Flushing RAM chunk to a new disk chunk

FLUSH RAMCHUNK

FLUSH RAMCHUNK rt_table

The FLUSH RAMCHUNK command creates a new disk chunk in an RT table.

Normally, an RT table would automatically flush and convert the contents of the RAM chunk into a new disk chunk once the RAM chunk reaches the maximum allowed rt_mem_limit size. However, for debugging and testing purposes, it might be useful to forcibly create a new disk chunk, and the FLUSH RAMCHUNK statement does exactly that.

‹›
  • SQL
SQL
📋
FLUSH RAMCHUNK rt;
‹›
Response
Query OK, 0 rows affected (0.05 sec)

Flushing RAM chunk to disk

FLUSH TABLE

FLUSH TABLE rt_table

FLUSH TABLE forcefully flushes RT table RAM chunk contents to disk.

The real-time table RAM chunk is automatically flushed to disk during a clean shutdown, or periodically every rt_flush_period seconds.

Issuing a FLUSH TABLE command not only forces the RAM chunk contents to be written to disk but also triggers the cleanup of binary log files.

‹›
  • SQL
SQL
📋
FLUSH TABLE rt;
‹›
Response
Query OK, 0 rows affected (0.05 sec)

Compacting a Table

Over time, RT tables may become fragmented into numerous disk chunks and/or contaminated with deleted, yet unpurged data, affecting search performance. In these cases, optimization is necessary. Essentially, the optimization process combines pairs of disk chunks, removing documents that were previously deleted using DELETE statements.

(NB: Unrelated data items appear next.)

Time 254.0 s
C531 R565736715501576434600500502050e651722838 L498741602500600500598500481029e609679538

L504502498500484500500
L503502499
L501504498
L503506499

Beginning with Manticore 4, this process occurs automatically by default. However, you can also use the following commands to manually initiate table compaction.

OPTIMIZE TABLE

OPTIMIZE TABLE index_name [OPTION opt_name = opt_value [,...]]

OPTIMIZE statement adds an RT table to the optimization queue, which will be processed in a background thread.

‹›
  • SQL
SQL
📋
OPTIMIZE TABLE rt;

Number of optimized disk chunks

By default, OPTIMIZE merges the RT table's disk chunks down to a number equal to # of CPU cores * 2. You can control the number of optimized disk chunks using the cutoff option.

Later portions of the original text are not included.